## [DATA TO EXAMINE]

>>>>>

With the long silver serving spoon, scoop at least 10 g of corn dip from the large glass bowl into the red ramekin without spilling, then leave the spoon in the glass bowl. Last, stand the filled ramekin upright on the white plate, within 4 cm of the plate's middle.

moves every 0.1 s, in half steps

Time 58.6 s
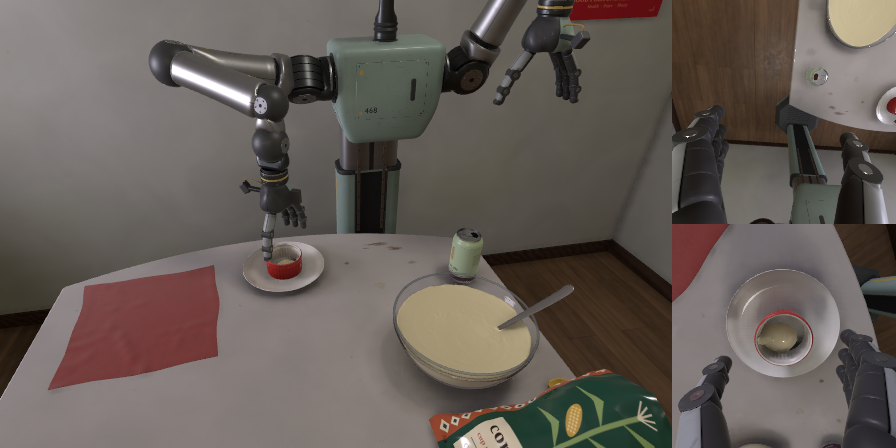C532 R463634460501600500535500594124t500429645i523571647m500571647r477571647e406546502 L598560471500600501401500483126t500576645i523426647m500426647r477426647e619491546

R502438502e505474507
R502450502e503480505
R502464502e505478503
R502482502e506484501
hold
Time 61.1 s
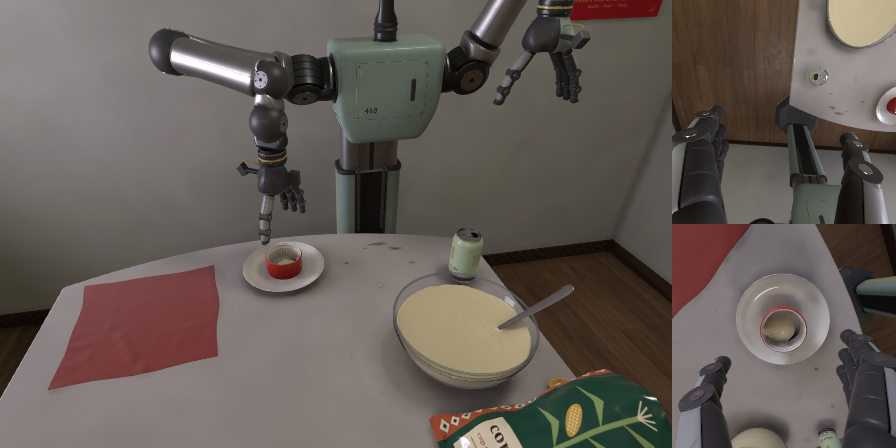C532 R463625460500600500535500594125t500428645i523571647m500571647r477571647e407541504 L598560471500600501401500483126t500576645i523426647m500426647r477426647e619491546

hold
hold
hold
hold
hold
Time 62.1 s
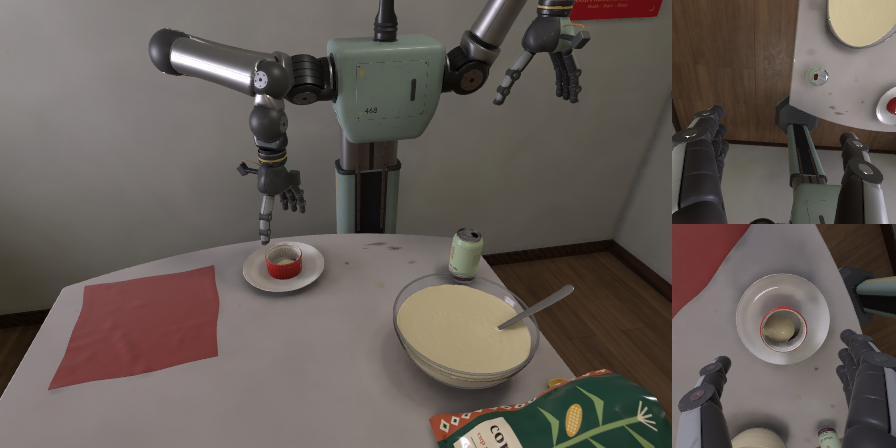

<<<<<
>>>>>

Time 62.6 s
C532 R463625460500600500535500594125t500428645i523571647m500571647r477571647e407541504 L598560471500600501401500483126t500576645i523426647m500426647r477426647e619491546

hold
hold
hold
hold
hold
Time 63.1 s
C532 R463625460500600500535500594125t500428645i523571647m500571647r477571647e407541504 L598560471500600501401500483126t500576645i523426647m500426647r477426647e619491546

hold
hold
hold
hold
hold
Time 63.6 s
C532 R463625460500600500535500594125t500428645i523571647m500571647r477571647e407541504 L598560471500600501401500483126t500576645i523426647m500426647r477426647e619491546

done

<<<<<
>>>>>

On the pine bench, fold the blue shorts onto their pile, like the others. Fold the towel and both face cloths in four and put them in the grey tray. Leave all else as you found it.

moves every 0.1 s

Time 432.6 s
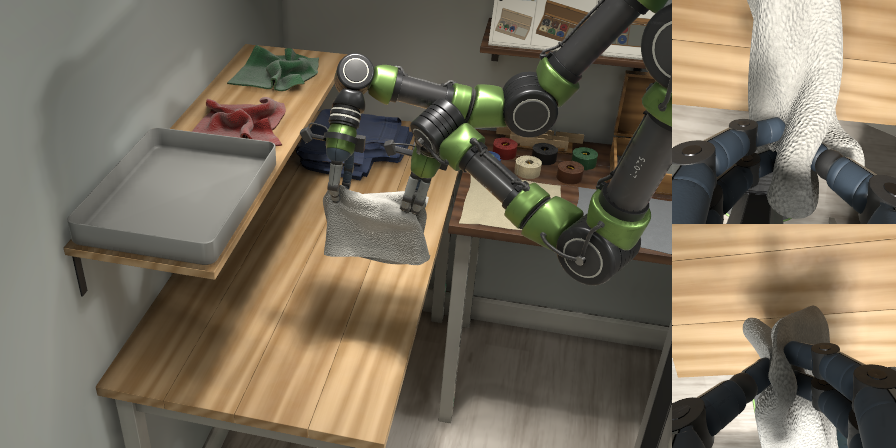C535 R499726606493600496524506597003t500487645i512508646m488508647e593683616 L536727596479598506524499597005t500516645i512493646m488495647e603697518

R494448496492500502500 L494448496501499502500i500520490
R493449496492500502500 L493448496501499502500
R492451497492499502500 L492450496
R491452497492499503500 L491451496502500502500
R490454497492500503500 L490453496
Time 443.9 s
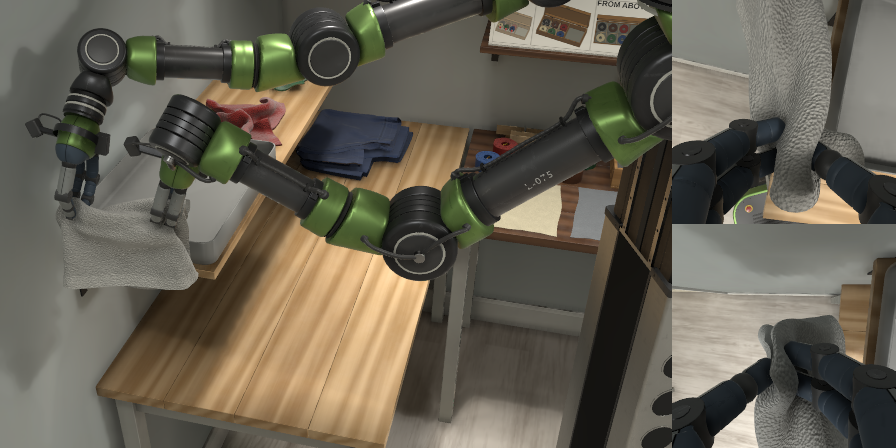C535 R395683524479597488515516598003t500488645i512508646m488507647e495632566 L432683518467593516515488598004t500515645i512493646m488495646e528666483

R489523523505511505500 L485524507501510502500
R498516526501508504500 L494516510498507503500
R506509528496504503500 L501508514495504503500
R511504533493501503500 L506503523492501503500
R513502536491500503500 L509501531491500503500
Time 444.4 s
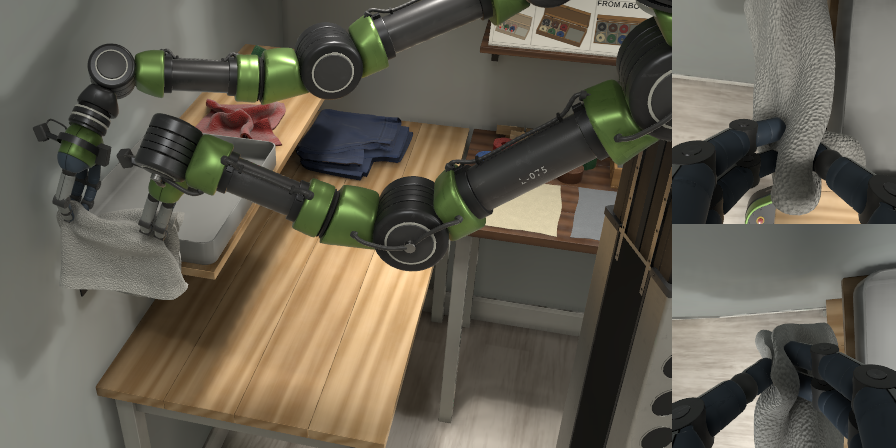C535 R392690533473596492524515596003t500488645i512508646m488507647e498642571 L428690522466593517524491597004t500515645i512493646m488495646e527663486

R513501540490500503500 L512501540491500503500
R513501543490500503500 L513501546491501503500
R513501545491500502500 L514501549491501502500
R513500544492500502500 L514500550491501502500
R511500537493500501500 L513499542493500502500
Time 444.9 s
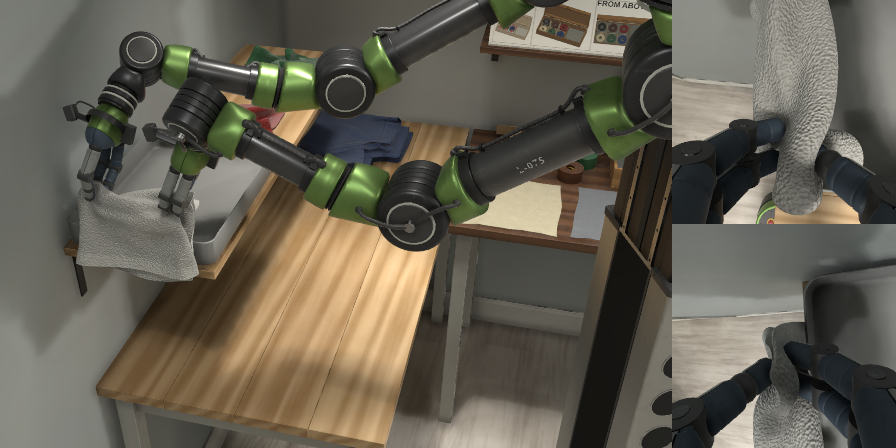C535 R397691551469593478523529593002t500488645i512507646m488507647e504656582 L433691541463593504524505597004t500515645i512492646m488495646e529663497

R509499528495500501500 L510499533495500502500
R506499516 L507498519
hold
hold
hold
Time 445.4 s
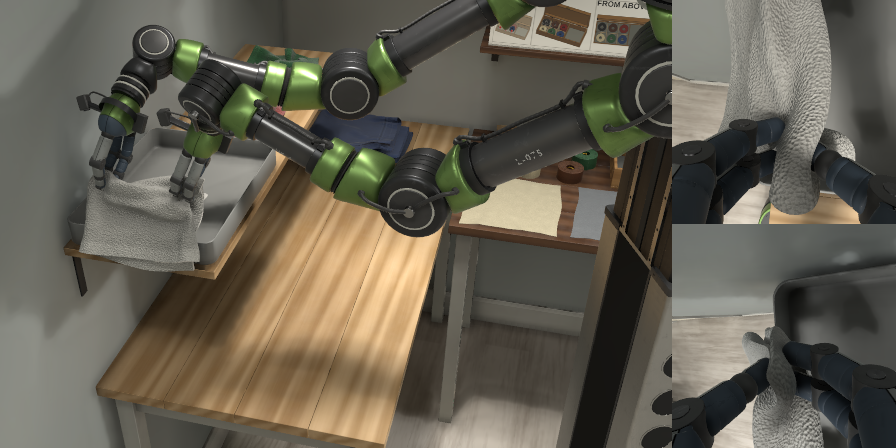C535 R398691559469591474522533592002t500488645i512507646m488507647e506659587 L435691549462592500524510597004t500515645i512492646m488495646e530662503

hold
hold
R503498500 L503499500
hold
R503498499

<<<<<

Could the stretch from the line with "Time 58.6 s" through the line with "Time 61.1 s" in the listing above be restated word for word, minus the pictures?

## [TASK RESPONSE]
Time 58.6 s
C532 R463634460501600500535500594124t500429645i523571647m500571647r477571647e406546502 L598560471500600501401500483126t500576645i523426647m500426647r477426647e619491546

R502438502e505474507
R502450502e503480505
R502464502e505478503
R502482502e506484501
hold
Time 61.1 s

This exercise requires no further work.